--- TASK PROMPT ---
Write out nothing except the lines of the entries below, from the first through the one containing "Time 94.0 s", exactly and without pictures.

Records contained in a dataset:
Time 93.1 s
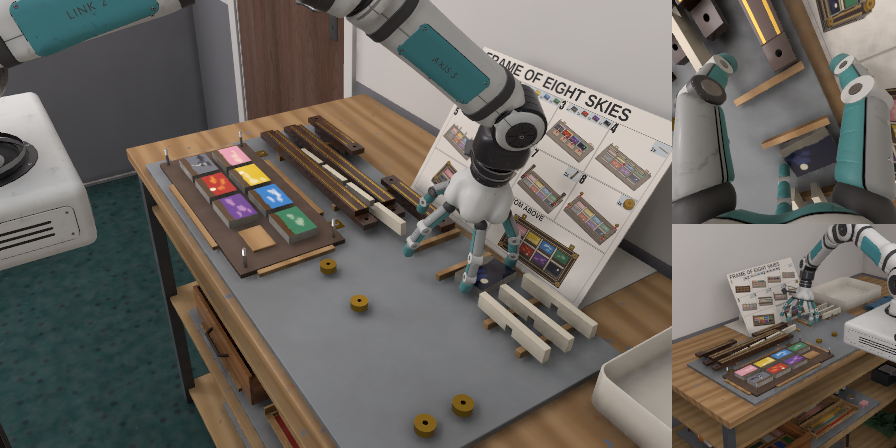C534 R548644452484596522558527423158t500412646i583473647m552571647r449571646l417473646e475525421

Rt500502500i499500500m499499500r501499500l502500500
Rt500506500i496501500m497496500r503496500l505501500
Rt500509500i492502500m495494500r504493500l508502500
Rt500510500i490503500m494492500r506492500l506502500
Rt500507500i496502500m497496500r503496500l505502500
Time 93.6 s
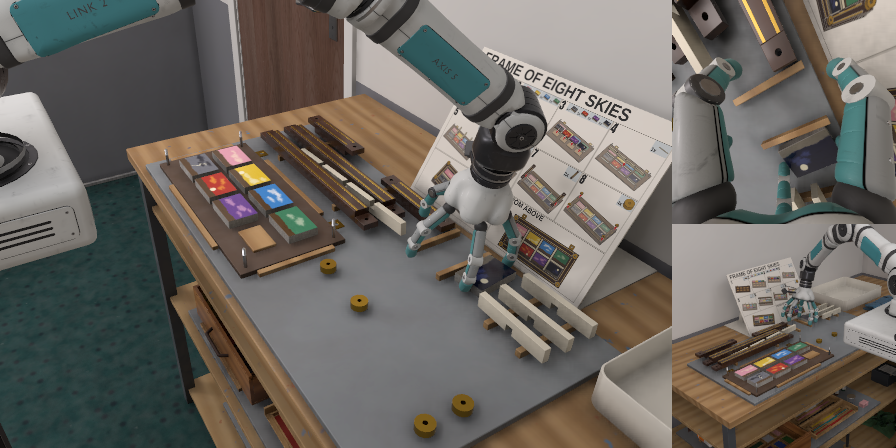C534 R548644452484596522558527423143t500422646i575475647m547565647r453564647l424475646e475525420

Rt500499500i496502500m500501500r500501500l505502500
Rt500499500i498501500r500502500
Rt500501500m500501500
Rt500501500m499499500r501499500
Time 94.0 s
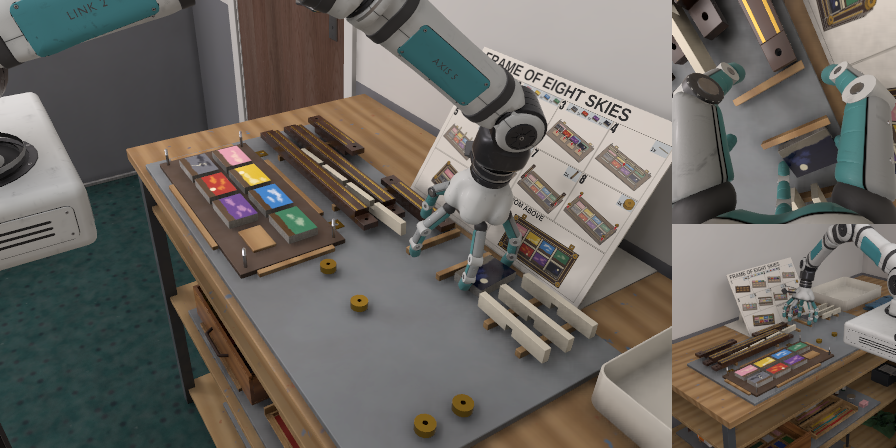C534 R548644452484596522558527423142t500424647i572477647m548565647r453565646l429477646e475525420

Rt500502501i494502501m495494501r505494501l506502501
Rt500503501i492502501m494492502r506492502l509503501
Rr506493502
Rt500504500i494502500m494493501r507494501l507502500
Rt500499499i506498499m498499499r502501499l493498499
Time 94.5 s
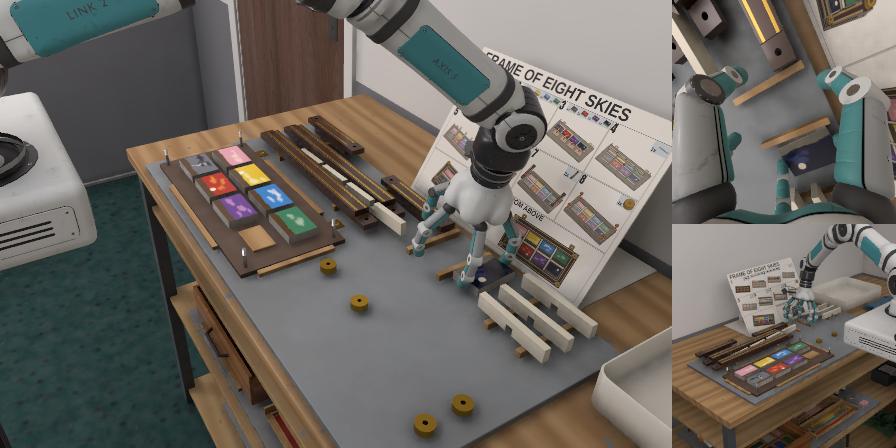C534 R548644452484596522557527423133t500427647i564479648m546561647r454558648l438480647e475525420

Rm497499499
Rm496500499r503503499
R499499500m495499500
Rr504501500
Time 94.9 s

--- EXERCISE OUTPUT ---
Time 93.1 s
C534 R548644452484596522558527423158t500412646i583473647m552571647r449571646l417473646e475525421

Rt500502500i499500500m499499500r501499500l502500500
Rt500506500i496501500m497496500r503496500l505501500
Rt500509500i492502500m495494500r504493500l508502500
Rt500510500i490503500m494492500r506492500l506502500
Rt500507500i496502500m497496500r503496500l505502500
Time 93.6 s
C534 R548644452484596522558527423143t500422646i575475647m547565647r453564647l424475646e475525420

Rt500499500i496502500m500501500r500501500l505502500
Rt500499500i498501500r500502500
Rt500501500m500501500
Rt500501500m499499500r501499500
Time 94.0 s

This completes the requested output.